Herb–Drug Interactions (HDIs)

  • Grapefruit (Citrus paradisi)
    • Furanocoumarins irreversibly inhibit intestinal \text{CYP3A4} → ↓ first-pass metabolism → ↑ plasma drug levels for up to 24 h (new enzyme synthesis required).
  • St John’s Wort (Hypericum perforatum)
    • Hyperforin activates Pregnane X Receptor → induces \text{CYP3A4} & P-gp → ↓ drug absorption & ↑ metabolism → reduced efficacy of OCPs, immunosuppressants, antivirals, etc.
    • Note: Hyperforin content declines with extract age → interaction potential diminishes.
  • Practical workflow: Always consult HDI databases; document interactions in patient charts.

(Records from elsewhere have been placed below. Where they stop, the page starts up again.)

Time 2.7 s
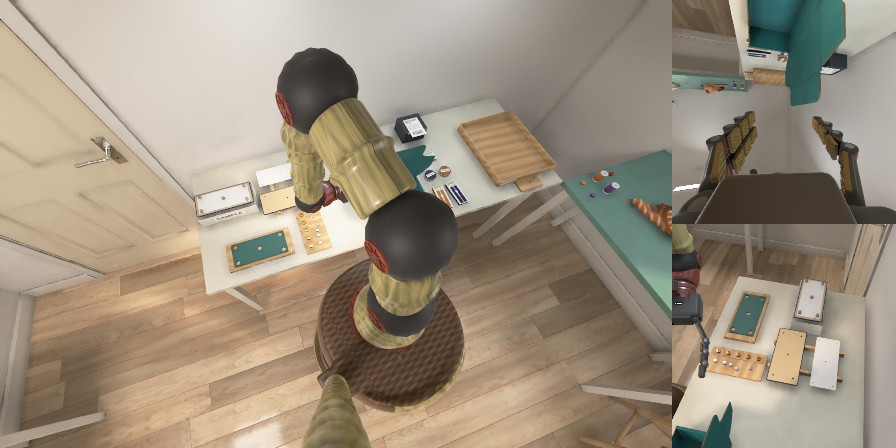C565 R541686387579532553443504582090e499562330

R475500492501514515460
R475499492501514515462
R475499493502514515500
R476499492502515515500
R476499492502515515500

Herbal Energetics – Six Tissue States (Western physiomedicalism)

  • Axes & Opposites
    • Temperature: Hot ↔ Cold
    • Moisture/Density: Damp ↔ Dry
    • Tone: Tense ↔ Relaxed
  • Therapeutic aim: Apply herbs with opposite qualities to restore balance.
  • Alignment with Ayurvedic Doṣas (Vata/Pitta/Kapha) offers integrative insight.

Case Example – Zingiber officinale (Ginger)

  • Qualities: Hot, Dry, Stimulating, Dispersing.
  • Mechanisms underpinning ‘heating’ sensation:
    • Activates TRPV1 (vanilloid) receptors → ↑ noradrenaline release.
    • Noradrenaline up-regulates Uncoupling Protein-1 (UCP-1) in mitochondria → thermogenesis.
  • Clinical observations:
    • Infra-red imaging shows peripheral vasodilation & ↑ skin temperature post-ginger beverage.

Summary Key Take-aways

  • Herbal pharmacology integrates molecular specifics (SAR, receptor binding) with systems complexity (multi-omics, microbiome, synergy).
  • Pharmacodynamics explain mechanism, pharmacokinetics explain movement; both shape clinical outcomes.
  • Signal transduction pathways provide numerous potential phytochemical targets, enabling diverse therapeutic actions.
  • Synergy—within an herb, between herbs, or with drugs—can amplify efficacy or produce unintended interactions.
  • Personalised practice requires understanding tissue energetics, patient-specific PK modifiers, and vigilant HDI monitoring.